In het algemeen kun je zeggen dat problematische hechting kan variëren van hechtingsproblemen tot een hechtingsstoornis.
Kenmerken van een veilige hechting
-
Bij een goede hechting ontwikkelt het kind basisvertrouwen en basisveiligheid. Een kind dat veilig gehecht is, zoekt de nabijheid van de opvoeder. Het kind voelt zich vrij om nieuwe dingen te onderzoeken en te leren. Het kind heeft er vertrouwen in dat de opvoeder beschikbaar is.
-
De hechtingsrelatie ontwikkelt in een telkens herhalend patroon: het kind kan veilig op ontdekking gaan en vertrouwt erop dat zijn opvoeder hem opnieuw zal opvangen en eventueel troosten. Het kind is snel gerustgesteld en voelt zich weer veilig genoeg om verder te gaan met ontdekken. Dan begint de cirkel opnieuw.
-
Er is sprake van basisvertrouwen: door ervaring van onvoorwaardelijke zorg en genegenheid heeft het kind geleerd op eigen houtje dingen te ondernemen, ook tegen de wil van de verzorgers in, zonder dat hij bang hoeft te zijn hun liefde kwijt te raken.
-
Eigenlijk is er een evenwicht ontstaan tussen het zoeken van de nabijheid van de opvoeder en het exploreren (en dus loslaten) van diezelfde opvoeder.
-
Een goede hechtingsrelatie is op te vatten als een beschermende laag rond de persoonlijkheid, die de weerbaarheid om het leven aan te kunnen, vergroot.

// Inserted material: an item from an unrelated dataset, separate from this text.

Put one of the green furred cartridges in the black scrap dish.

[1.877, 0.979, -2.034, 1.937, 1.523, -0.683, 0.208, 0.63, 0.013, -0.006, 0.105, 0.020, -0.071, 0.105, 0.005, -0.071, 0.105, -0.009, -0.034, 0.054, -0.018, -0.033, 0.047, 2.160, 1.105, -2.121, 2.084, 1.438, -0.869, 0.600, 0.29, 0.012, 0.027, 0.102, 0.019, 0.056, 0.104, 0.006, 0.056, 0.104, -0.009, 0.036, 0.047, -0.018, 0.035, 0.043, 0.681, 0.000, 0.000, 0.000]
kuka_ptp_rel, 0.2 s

Kenmerken van een onveilige hechting
Soms is er aan de bovenstaande zaken niet voldaan. We spreken dan van een onveilige hechting met een hechtingsstoornis tot gevolg. Dit heeft grote gevolgen voor de ontwikkeling van het kind.
-
Het kind ervaart de wereld als onveilig en andere mensen als onbetrouwbaar.
-
Het kind ontwikkelt geen vertrouwen in zichzelf en anderen.
-
Het kind exploreert zijn omgeving minder (en leert dus minder).
-
Het kind krijgt problemen met gezagsaanvaarding. Geen basisvertrouwen betekent geen gezagsaanvaarding, geen gezag en dus geen opvoeding.
-
Het kind kan zelfs problemen met zijn fysisch welzijn krijgen.
-
Het kind snapt de sociale regels niet, het gedrag wijkt af. Het kind voelt niet aan ‘wat kan’ en wat niet.
-
Het kind heeft weinig innerlijke structuur.
-
De gewetensontwikkeling komt soms niet goed op gang.
Er zijn drie vormen binnen een onveilige hechting: onveilig vermijdend, onveilig afwerend of gedesorganiseerd gehecht.

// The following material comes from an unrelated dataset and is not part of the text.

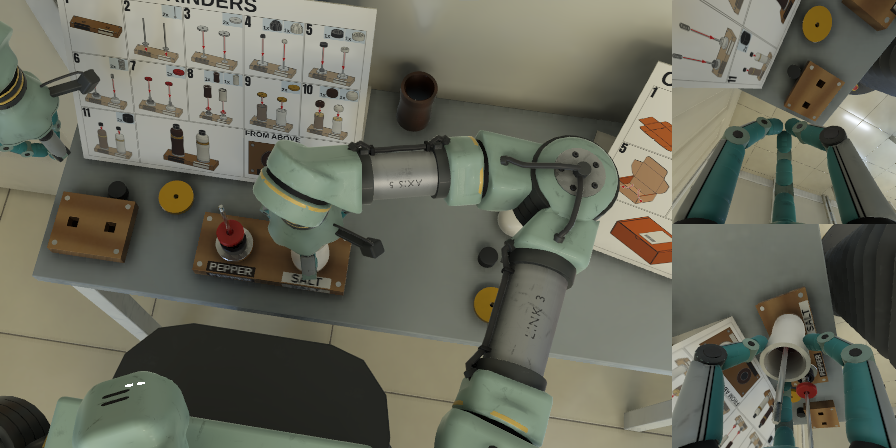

Klik door naar deze link voor meer info over deze drie vormen.
Wat zie je bij een hechtingsstoornis of een vorm van onveilige hechting?
Er zijn zeven gedragspatronen, die ook in combinatie met elkaar kunnen voorkomen, waarmee kinderen met een hechtingsstoornis of vorm van onveilige hechting zichzelf handhaven:
-
Druk en chaotisch gedrag. Het wil zijn behoeften direct bevredigen, kan zich niet goed aan afspraken houden. Merkt dat de wereld geen begrip heeft voor zijn gedrag, maar slaagt er nauwelijks in het gedrag te veranderen.
-
Agressief gedrag. Dit kind daagt iedereen voortdurend uit met zijn gedrag. Het is hiermee meer provocerend dan het drukke chaotische kind.
-
Aangepast gedrag, maar eigenlijk is het een schijnaanpassing. Dit kind is lief en volgzaam naar anderen. Dit kind wil het iedereen naar de zin maken. Er is echter geen werkelijk diepgaand contact.
-
‘Twee gezichten.’ Thuis moeilijk te handhaven en op school voorbeeldig. Of andersom.
-
Aanhankelijk gedrag. Dit kind gedraagt zich poeslief, het zoekt de lichamelijke aanraking van mensen in de omgeving en is daarin onverzadigbaar. Het kind vertoont dit ook bij mensen die het nog niet kent.
-
Teruggetrokken gedrag. Dit kind trekt zich terug uit de omgeving en vindt zichzelf waardeloos. Al de energie gaat zitten in het vermijden van contact en terugtrekking in isolement.
-
‘Schijnbaar normaal’ gedrag. Dit kind heeft vaak goede intellectuele mogelijkheden en lost alle problemen verstandelijk op. Sociale aansluiting is soms lastig.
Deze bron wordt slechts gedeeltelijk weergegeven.